If they also measure whether clients felt understood, whether vulnerabilities were surfaced, whether decisions held up over time and whether families stayed with the firm, then the economics of human advice looks rather different.
There is a broader professional issue here too. Advisers have long argued that their value is not purely about product knowledge. This is the moment to prove it. If the profession believes that trust, judgement and stewardship matter, then it has to build systems that protect those things against quiet erosion.
ADVISER CHALLENGE
NatWest has done nothing improper by moving mortgage guidance into ChatGPT. On one level, it has simply recognised where consumers now spend their time. Others will follow, in mortgages and beyond.
The real challenge for advisers is not to complain about this but to answer it with a better definition of their role.
That role should be neither nostalgic nor defensive. Clients do not need a sermon about the virtues of the old way. They need a service model that combines the convenience of technology with the seriousness of professional counsel.
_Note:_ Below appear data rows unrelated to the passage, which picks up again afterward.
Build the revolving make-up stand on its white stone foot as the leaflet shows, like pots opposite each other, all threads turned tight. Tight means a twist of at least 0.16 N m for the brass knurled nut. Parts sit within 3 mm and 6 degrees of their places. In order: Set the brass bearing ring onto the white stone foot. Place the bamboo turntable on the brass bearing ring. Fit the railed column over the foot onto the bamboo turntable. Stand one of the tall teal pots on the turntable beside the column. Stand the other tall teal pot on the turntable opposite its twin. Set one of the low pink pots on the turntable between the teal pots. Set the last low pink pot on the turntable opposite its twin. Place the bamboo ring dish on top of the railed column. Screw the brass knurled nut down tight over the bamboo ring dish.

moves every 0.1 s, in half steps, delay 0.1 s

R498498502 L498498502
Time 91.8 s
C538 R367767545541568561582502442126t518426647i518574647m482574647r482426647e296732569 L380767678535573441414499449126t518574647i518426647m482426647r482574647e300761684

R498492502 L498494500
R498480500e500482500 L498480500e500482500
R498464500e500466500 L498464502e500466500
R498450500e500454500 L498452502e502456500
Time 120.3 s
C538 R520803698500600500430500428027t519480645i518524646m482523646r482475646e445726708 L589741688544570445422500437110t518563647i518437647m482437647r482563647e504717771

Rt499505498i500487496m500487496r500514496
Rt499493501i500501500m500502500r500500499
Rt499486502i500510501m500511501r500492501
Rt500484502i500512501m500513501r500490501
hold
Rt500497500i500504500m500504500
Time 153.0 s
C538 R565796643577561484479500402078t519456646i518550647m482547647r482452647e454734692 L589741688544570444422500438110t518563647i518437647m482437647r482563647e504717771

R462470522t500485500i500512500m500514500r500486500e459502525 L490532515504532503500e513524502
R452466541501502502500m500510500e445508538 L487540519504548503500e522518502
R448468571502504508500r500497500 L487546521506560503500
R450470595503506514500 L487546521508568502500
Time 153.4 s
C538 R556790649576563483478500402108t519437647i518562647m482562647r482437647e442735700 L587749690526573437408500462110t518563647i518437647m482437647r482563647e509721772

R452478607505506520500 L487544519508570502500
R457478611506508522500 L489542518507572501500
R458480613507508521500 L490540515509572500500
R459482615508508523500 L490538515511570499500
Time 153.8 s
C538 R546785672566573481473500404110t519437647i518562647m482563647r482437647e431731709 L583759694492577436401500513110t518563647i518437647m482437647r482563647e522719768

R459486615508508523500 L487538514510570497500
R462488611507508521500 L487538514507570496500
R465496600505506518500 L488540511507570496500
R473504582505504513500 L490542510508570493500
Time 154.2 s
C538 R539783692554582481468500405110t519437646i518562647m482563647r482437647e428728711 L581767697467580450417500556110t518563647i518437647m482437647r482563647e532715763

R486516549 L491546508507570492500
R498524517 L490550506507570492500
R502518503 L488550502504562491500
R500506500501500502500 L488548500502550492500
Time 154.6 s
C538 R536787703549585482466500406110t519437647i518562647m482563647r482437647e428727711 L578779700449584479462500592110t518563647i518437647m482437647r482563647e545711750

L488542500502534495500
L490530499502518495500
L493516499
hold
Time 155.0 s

They need speed where speed helps, and a person where a person helps more.
In the end, the case for the human adviser is not that people dislike technology, it is, fundamentally, that important financial decisions are rarely solved by information alone.
They are solved by the interplay of fact, judgment and trust. Markets tend to forget this, until they have gone too far in the other direction. Wise firms do not wait for the correction. They build for it.